El agotamiento laboral y el mito del trabajador ideal en México
Especialistas proponen transitar hacia lugares de trabajo que prioricen la salud mental sobre la disponibilidad constante y el secretismo.

La presión por mantener una imagen de productividad ininterrumpida afecta gravemente la estabilidad emocional de los trabajadores en México. Este modelo, conocido como el concepto del 'trabajador ideal', exige que los empleados estén disponibles en todo momento, a menudo ignorando las necesidades básicas de salud mental. La persistencia de esta cultura laboral genera entornos donde el estrés y la ansiedad se ocultan por miedo al estigma profesional.
Investigaciones recientes sugieren que la sobrecarga de horas laborales impacta significativamente el bienestar físico y psicológico de las personas. En los últimos meses, diversos especialistas en salud laboral han señalado que la cultura del presentismo, exacerbada por la tecnología y la conectividad permanente, agrava cuadros de depresión y ansiedad. A diferencia de las exigencias tradicionales, la tendencia actual busca cuestionar la idea de que la valía de un empleado depende exclusivamente de su disponibilidad inmediata.
La propuesta que surge en el ámbito organizacional es transitar hacia 'lugares de trabajo ideales'. Este modelo busca valorar la calidad de la contribución profesional por encima de la cantidad de horas en la oficina o la capacidad de respuesta fuera del horario laboral.
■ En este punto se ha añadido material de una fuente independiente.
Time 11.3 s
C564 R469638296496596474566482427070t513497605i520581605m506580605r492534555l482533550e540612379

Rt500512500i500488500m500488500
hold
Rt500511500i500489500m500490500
Se busca fomentar un ambiente donde la transparencia sobre la salud mental sea vista como un componente fundamental del desarrollo profesional, eliminando el secretismo que a menudo rodea estos padecimientos.
Para lograr este cambio en las empresas mexicanas, se sugiere que las organizaciones implementen políticas que respeten el equilibrio entre la vida personal y profesional. Esto incluye la promoción de entornos seguros donde los colaboradores puedan expresar sus dificultades sin temor a represalias o a ser etiquetados como poco productivos. La meta es transformar la cultura corporativa para que el bienestar sea un indicador de éxito tan importante como los resultados financieros.
En última instancia, el desafío reside en cambiar la percepción colectiva sobre el rendimiento laboral. Al priorizar la salud mental, las empresas no solo protegen a su capital humano, sino que también pueden elevar la eficiencia y el compromiso a largo plazo. La transición hacia estos nuevos esquemas representa un paso necesario para adaptar el mercado laboral mexicano a las realidades contemporáneas de salud pública.